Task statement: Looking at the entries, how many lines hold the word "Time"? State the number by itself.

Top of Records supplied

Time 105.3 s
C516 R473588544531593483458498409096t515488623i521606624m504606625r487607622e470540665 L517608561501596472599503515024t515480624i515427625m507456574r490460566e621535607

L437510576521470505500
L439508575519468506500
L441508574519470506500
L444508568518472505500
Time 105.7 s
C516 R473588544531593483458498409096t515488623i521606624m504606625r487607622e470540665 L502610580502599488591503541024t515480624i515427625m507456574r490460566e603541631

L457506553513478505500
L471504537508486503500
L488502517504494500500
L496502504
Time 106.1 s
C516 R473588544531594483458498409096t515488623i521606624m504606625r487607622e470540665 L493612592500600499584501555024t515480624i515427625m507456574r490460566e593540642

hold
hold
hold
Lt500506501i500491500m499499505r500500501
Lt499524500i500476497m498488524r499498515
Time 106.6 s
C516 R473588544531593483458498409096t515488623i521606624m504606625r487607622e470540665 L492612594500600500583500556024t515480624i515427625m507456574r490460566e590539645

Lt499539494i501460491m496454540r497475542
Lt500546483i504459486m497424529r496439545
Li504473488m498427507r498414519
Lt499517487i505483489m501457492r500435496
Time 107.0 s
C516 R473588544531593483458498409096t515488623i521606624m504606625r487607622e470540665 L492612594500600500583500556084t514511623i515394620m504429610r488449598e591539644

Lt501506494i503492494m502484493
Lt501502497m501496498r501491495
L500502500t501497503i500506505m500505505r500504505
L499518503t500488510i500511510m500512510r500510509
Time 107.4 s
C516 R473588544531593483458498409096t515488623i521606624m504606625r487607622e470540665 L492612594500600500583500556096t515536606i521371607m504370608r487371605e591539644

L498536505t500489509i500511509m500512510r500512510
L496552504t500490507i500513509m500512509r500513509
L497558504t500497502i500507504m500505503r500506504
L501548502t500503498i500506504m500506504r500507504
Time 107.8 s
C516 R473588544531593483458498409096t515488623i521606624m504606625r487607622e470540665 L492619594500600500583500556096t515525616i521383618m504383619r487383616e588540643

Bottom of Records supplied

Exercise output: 7